Skip to content

perf(dsv4 qkv): precompute q-head rope factors#648

Open
wangqin1723-max wants to merge 1 commit into
hw-native-sys:mainfrom
wangqin1723-max:perf/dsv4-qkv-rope-cs-precompute
Open

perf(dsv4 qkv): precompute q-head rope factors#648
wangqin1723-max wants to merge 1 commit into
hw-native-sys:mainfrom
wangqin1723-max:perf/dsv4-qkv-rope-cs-precompute

Conversation

@wangqin1723-max

Copy link
Copy Markdown
Contributor

Summary

Move the head-invariant q-head RoPE setup out of each q_head_rms_nope_rope task and into a single q_rope_cs task.

Before this change, each q-head task rebuilt the interleaved RoPE setup locally:

  • dup_idx = j >> 1
  • sign = [-1, +1, ...]
  • swap_idx = j ^ 1
  • duplicated/interleaved cos and sin

This PR precomputes:

  • q_rope_cos_il
  • q_rope_sin_signed
  • q_rope_swap_idx

Then q_head_rms_nope_rope only loads those factors and keeps the same j^1 gather rotation:

out[j] = inv_rms * (x[j] * cos_il[j] + x[j^1] * sign[j] * sin_il[j])
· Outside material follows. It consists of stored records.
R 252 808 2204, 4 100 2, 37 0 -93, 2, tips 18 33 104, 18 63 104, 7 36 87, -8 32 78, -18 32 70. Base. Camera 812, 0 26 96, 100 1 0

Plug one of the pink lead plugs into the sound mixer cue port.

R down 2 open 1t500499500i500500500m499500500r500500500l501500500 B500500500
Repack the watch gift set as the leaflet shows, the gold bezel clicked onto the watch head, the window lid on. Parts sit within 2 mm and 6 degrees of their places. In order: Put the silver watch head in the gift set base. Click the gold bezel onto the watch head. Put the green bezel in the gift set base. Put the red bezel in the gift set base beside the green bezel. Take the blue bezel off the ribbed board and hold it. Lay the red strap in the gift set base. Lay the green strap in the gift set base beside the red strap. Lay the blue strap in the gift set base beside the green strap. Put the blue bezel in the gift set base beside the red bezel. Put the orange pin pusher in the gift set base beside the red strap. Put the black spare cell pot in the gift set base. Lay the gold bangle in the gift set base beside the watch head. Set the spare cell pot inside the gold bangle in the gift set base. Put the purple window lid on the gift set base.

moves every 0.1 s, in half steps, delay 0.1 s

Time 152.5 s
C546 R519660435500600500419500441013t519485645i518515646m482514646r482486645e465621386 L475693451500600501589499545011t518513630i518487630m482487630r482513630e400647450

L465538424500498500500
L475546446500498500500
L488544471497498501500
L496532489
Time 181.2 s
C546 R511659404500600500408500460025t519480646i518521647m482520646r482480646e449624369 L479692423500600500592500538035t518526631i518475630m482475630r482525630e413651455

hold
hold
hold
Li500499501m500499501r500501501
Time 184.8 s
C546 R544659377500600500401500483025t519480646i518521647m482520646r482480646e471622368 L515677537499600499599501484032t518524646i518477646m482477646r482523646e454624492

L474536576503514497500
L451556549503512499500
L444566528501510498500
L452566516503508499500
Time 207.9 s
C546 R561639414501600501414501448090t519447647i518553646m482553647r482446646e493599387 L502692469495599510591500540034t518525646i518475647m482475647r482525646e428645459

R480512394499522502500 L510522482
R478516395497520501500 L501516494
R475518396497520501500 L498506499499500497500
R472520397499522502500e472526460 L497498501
No kernel input is added. The implementation avoids the even/odd scatter path, which was measured much slower.

Results

Measured on a2a3, fixed --device 3, 3 runs each. Logs and copied swimlane JSON files are under /data/w00956228/newpto/pypto-lib/.
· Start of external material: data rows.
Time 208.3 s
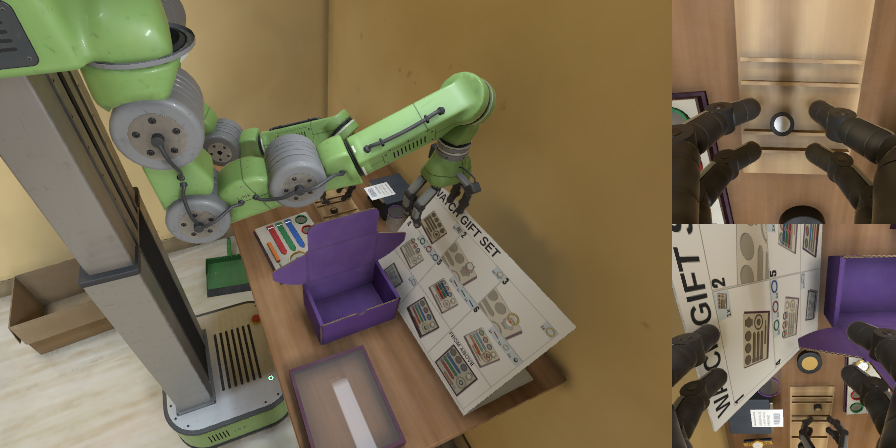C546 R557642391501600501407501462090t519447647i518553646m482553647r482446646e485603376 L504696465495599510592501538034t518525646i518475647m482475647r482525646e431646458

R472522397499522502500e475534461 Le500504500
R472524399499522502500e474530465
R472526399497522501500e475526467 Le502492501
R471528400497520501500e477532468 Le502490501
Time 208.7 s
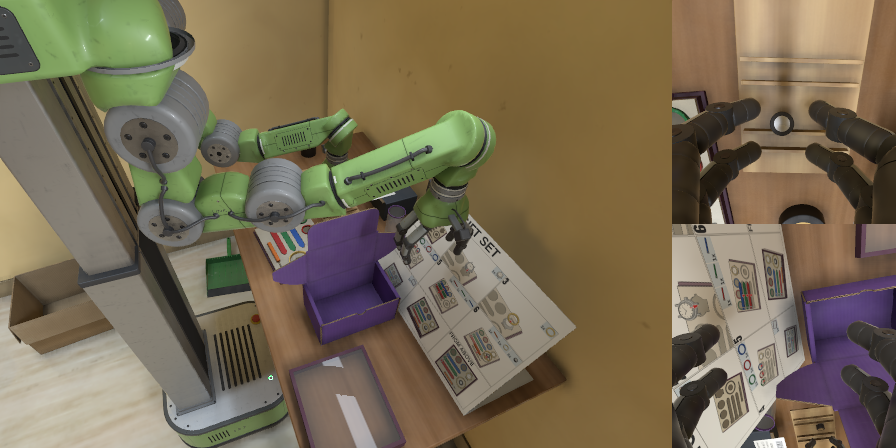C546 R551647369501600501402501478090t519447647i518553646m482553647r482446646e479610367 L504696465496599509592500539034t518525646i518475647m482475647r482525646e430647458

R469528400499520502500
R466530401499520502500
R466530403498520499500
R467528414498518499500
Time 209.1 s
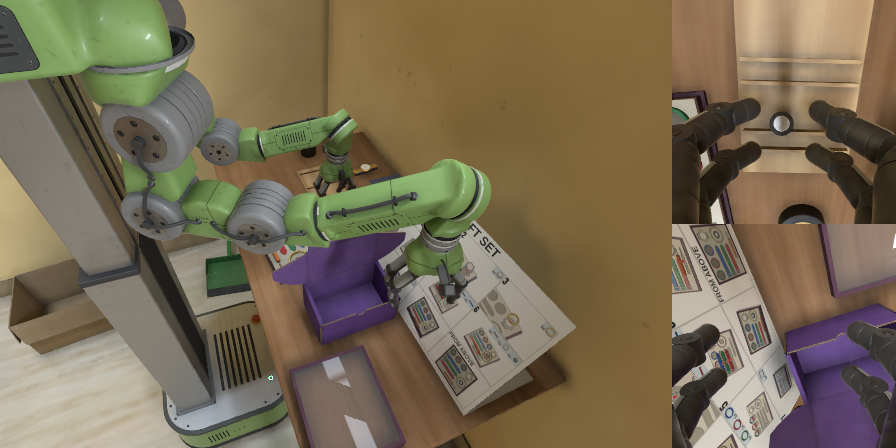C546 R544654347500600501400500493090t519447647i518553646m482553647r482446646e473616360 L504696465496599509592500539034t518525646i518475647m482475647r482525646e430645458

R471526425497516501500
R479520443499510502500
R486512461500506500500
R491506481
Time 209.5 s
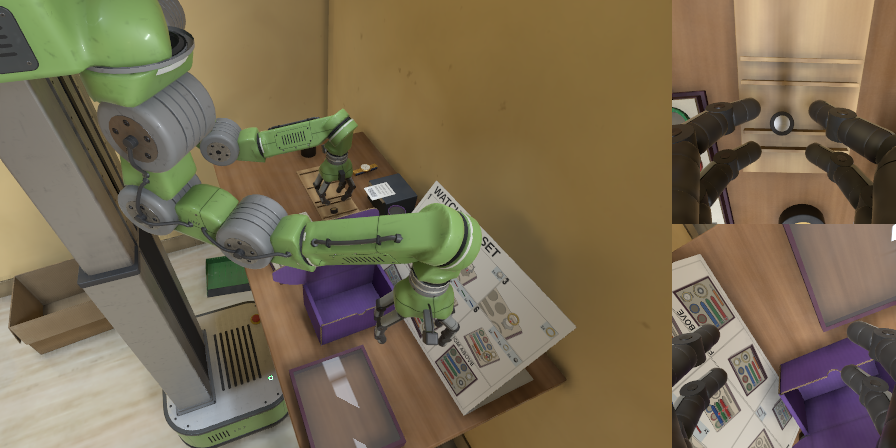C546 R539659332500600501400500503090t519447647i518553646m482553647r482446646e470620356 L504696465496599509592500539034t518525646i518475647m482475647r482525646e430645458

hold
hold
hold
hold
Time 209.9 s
Standalone qkv_proj_rope.py decode

Command:

python models/deepseek/v4/qkv_proj_rope.py -p a2a3 --mode decode --enable-l2-swimlane
metric before avg (n=3) after avg (n=3) delta
Total Test Time 220.967us 221.673us +0.32%
swimlane wall 258.613us 262.353us +1.45%
q_head_rms_nope_rope Avg Exec 22.227us 19.130us -13.93%
q_head_rms_nope_rope span 34.420us 31.347us -8.93%
new q_rope_cs Avg Exec n/a 5.047us n/a

Per-run logs:

  • qkv_proj_rope_qhead_ropecs_before_r{1,2,3}_dev3.log
  • qkv_proj_rope_qhead_ropecs_after_r{1,2,3}_dev3.log
  • qkv_proj_rope_qhead_ropecs_dev3_summary.txt

Full decode_attention_hca.py

Command:

python models/deepseek/v4/decode_attention_hca.py -p a2a3 --enable-l2-swimlane 1

Total Test Time in the HCA text table is unreliable (0.00us) due to L2 swimlane skipped-record warnings, so wall is computed from merged_swimlane_*.json, excluding setup events.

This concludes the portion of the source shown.